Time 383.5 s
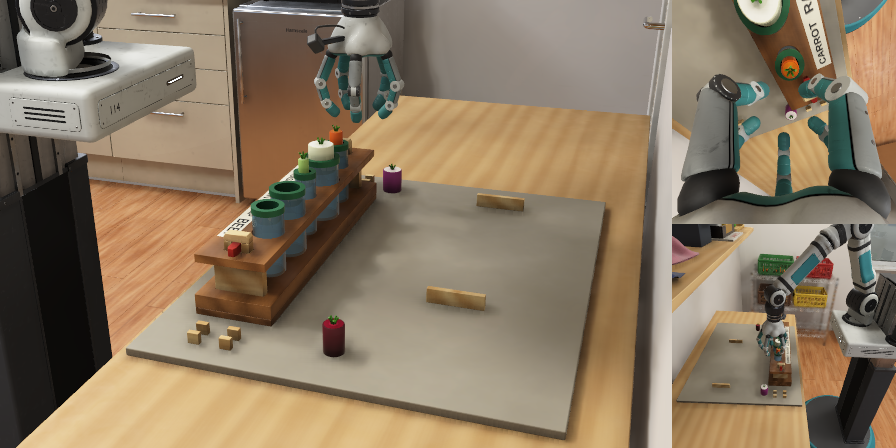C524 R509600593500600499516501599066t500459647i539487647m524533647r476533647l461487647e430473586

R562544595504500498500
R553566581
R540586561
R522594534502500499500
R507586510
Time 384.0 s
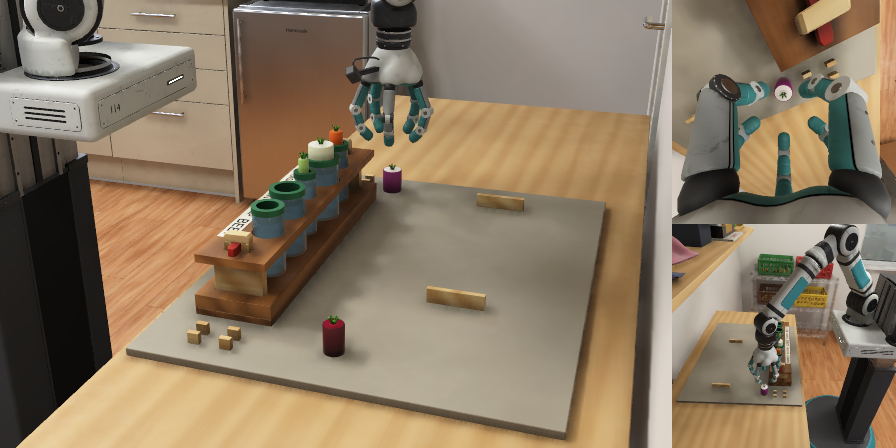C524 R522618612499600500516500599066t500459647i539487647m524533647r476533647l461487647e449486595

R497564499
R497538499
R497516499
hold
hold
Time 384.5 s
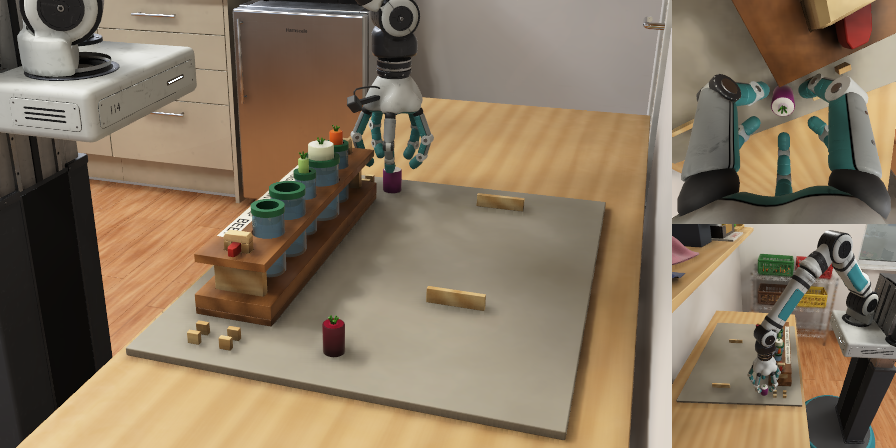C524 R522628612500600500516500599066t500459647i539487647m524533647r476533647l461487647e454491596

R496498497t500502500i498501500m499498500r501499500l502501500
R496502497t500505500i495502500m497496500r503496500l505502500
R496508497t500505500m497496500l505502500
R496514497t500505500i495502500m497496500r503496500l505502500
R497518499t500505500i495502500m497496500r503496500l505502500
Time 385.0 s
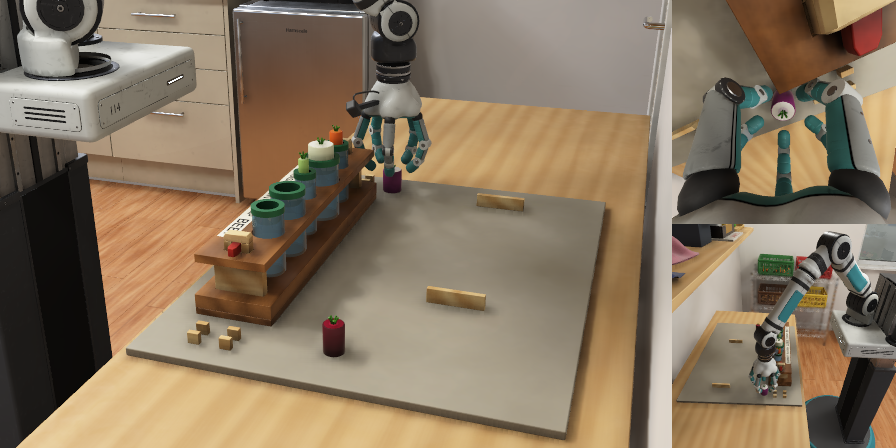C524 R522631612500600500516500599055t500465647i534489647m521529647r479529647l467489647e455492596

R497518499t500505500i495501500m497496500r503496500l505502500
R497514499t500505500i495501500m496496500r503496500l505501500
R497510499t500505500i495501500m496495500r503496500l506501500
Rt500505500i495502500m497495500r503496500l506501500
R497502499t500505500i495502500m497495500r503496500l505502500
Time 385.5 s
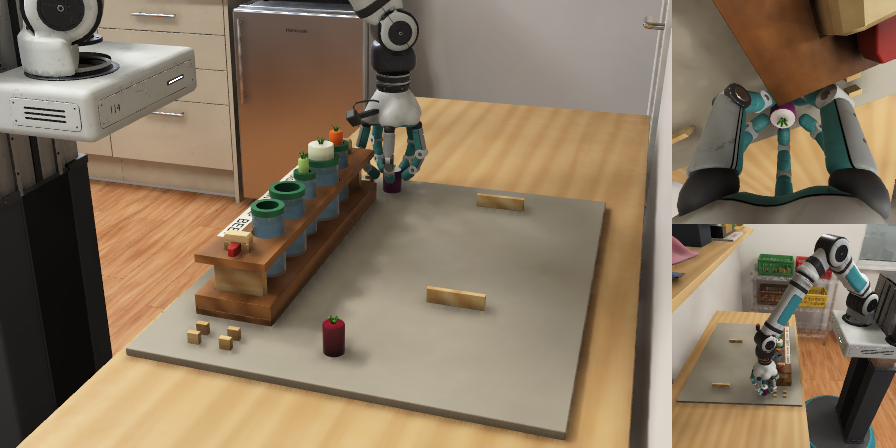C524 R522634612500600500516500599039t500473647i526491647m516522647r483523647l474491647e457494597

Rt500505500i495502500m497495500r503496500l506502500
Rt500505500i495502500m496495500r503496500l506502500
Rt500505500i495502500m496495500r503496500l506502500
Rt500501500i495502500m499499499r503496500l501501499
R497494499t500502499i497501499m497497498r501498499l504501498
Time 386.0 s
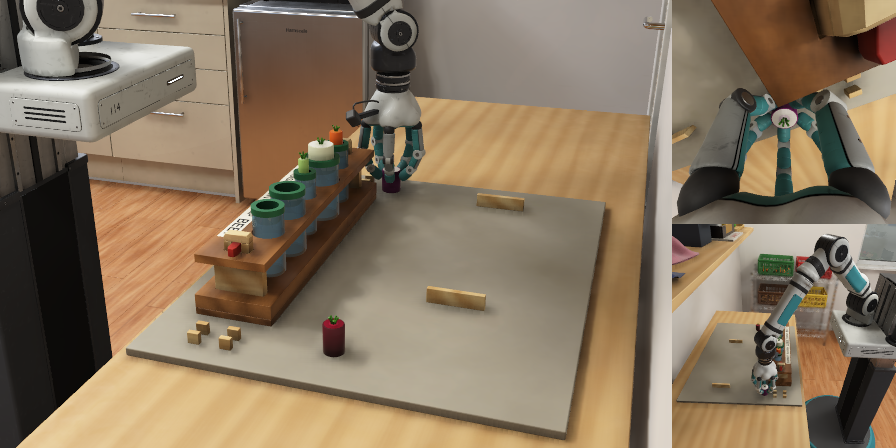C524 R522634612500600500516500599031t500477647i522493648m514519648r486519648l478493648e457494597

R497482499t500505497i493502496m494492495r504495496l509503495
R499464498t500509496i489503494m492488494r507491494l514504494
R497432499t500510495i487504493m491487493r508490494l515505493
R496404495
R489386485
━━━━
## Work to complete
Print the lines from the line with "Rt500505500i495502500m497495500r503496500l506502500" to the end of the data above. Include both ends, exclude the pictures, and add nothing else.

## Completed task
Rt500505500i495502500m497495500r503496500l506502500
Rt500505500i495502500m496495500r503496500l506502500
Rt500505500i495502500m496495500r503496500l506502500
Rt500501500i495502500m499499499r503496500l501501499
R497494499t500502499i497501499m497497498r501498499l504501498
Time 386.0 s
C524 R522634612500600500516500599031t500477647i522493648m514519648r486519648l478493648e457494597

R497482499t500505497i493502496m494492495r504495496l509503495
R499464498t500509496i489503494m492488494r507491494l514504494
R497432499t500510495i487504493m491487493r508490494l515505493
R496404495
R489386485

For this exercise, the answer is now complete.